All these and more data-independent approaches to hashing can be described as particular cases of the so-called Locality Sensitive Hashing (LSH, [7]) framework. Unfortunately, despite the strong theoretical guarantees that the framework provides in the limit of many bits [10], the performance of these techniques is often unsatisfactory in applications that require compact hash keys (low memory footprint) or in scenarios where search needs cannot be easily encoded into a similarity function. Learning based methods, such as that proposed in this paper, attempt to overcome these limitations using machine learning formulations to optimize the hash codes.

3.2 Shallow learning based approaches

As real data often lie in a low-dimensional sub-space (or manifold) of the feature space [18], data-dependent methods can dramatically reduce the number of bits required to preserve similarity by learning and projecting the data into a set of directions that summarize the data distribution. If available, learning based methods can also exploit annotations to surrogate the knowledge of a specific similarity function.

AnnoSearch [49], one of the first data-dependent approaches to hashing, computes the bits by projecting the data into the top PCA directions, i.e. the best fitting sub-space in terms of variance preservation. SSH [44] relaxes the orthogonality constraints of this method to obtain more balanced projections (and so bits) in terms of explained variance. KLSH [22] uses kernel methods to implicitly perform PCA in a high-dimensional feature space where linear relationships can be more easily found. ITQ [11] improves PCA based hashing by learning a rotation matrix that minimizes the quantization error introduced by a continuous formulation of hashing.

In a different and influential vein, Spectral Hashing (SpH) [50] poses hashing as the problem of partitioning a similarity graph, where the vertices represent training points and the edges are weighted using similarity scores that are computed using a kernel. Each bit of the codeword identifies a (different) partition of the graph that should have as low cut as possible to optimize the intra-cluster (within) similarity of the groups. As pointed out in [28], the extension of SpH to unseen data is based on strong assumptions about the data distribution that ignores the information provided by the training data. Anchor Graph Hashing (AGH) attempts to overcome this limitation using the Nystrom method on a sub-graph of the original similarity graph that approximates its geometric structure. As both SpH and AGH determine the hash bits by thresholding eigenfunctions of a similarity graph Laplacian, these approaches relate hashing to manifold learning techniques for dimensionality reduction that have emerged in the last years [48, 18]. Unfortunately these techniques are often very sensitive to the choice of the metric used to build the neighbourhood graph.

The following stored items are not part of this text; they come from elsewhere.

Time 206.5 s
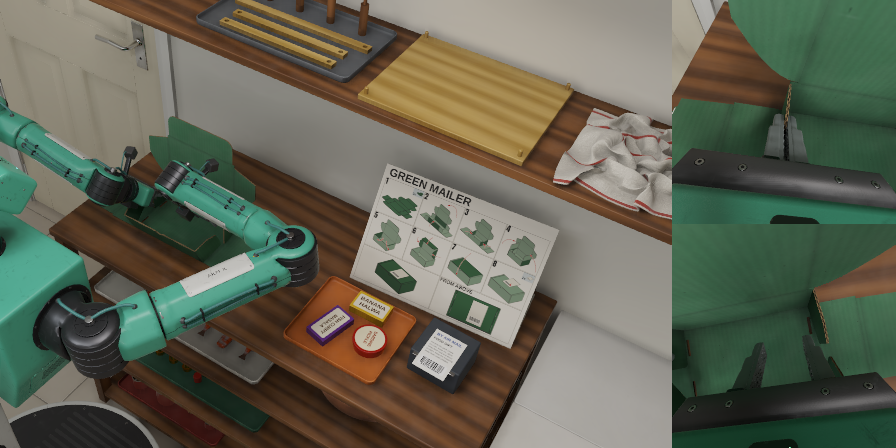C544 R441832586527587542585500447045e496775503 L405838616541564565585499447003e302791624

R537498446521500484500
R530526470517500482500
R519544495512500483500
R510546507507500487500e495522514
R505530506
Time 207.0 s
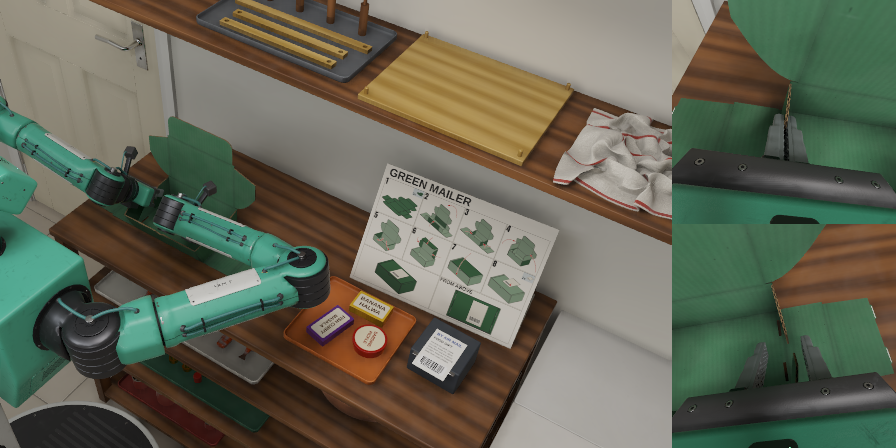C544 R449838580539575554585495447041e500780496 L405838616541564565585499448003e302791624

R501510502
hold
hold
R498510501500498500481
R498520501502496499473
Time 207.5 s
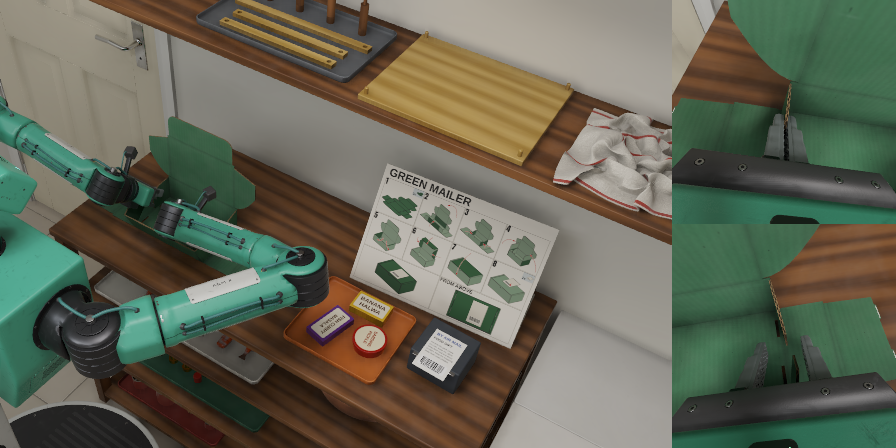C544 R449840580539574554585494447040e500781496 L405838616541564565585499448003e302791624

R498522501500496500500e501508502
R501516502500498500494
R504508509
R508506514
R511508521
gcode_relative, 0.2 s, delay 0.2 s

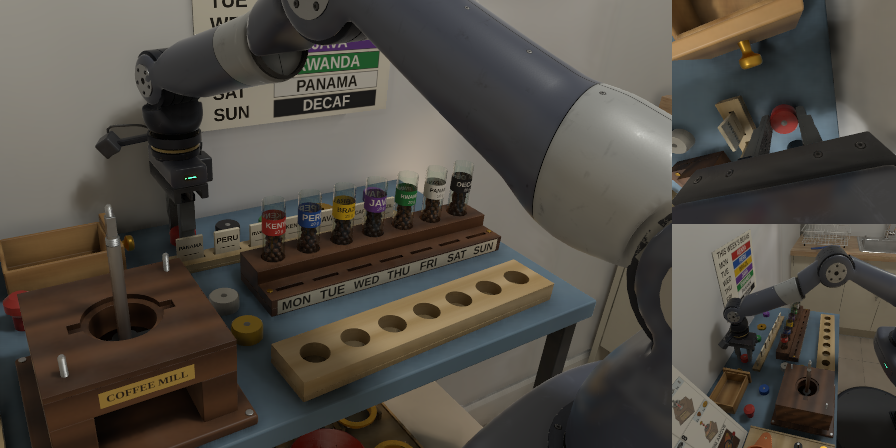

In contrast to spectral and PCA-based methods, our method is an unsupervised approach [12] that learns the data distribution without the assumption of a specific similarity function or kernel. Supervised hashing algorithms such as LDA-Hash [43], CCA-ITQ [11], BRE [21] and SSH [45] succeed in this goal, but assumes that some type of metadata which conveys information about the data similarity structure is available. For instance, CCA-ITQ extends ITQ using pointwise annotations, e.g. topic or category labels. LDA-Hash [43] improves the projection directions of PCA-based hashing assuming that pairwise annotations (similar/dissimilar pairs) are available. In the same vein, KLSH [27] and MLH [33] learn more discriminative directions by explicitly penalizing the distances between similar points. Even more complex supervision schemes, such as triplets of examples has been explored [47, 54], and hence, there is plenty of methods we can use assuming supervision. Unfortunately, annotation procedures are often expensive and slow to be adopted in many applied domains. On the other hand, with budgeted data, these methods are prone to over-fitting, leading to unsatisfactory search performance.

3.3 Deep learning methods

Deep learning methods typically improve hashing by learning a representation of the input data that works well for the task [12], that is, they equip the model with a learnable transformation $g:\mathbb{X}\to\mathbb{Z}$ from the original input space $\mathbb{X}$ to a new feature space $\mathbb{Z}$ on which the hash function $h:\mathbb{Z}\to\{0,1\}^{B}$ is finally learned. For instance, the method in [29, 24] learns the map $g:X\to Z$ using a feed-forward neural net [12] and obtains the hash codes $h$ by simply thresholding the (continuous) representation learned by the net $z=g(x)$ . The unsupervised variant of the method, termed Deep Hashing (DH), overcomes the linearity shortcoming of PCA-based hashing [49, 11], but adopts essentially the same objective: to maximize the variance of the embedded data. Relaxed orthogonality constraints are applied to the weights matrices of all the layers and a term assessing the quantization loss is introduced into the training objective. In the supervised variant (SDH), the model is trained to minimize the intra-class variations and maximize the inter-class variations, as in many previous hashing approaches (e.g. LDA-Hash [43]). Treating the hash bits as fixed after the forward pass circumvents the need of mixed discrete-continuous optimization solvers and allows to train the models using back-propagation [29].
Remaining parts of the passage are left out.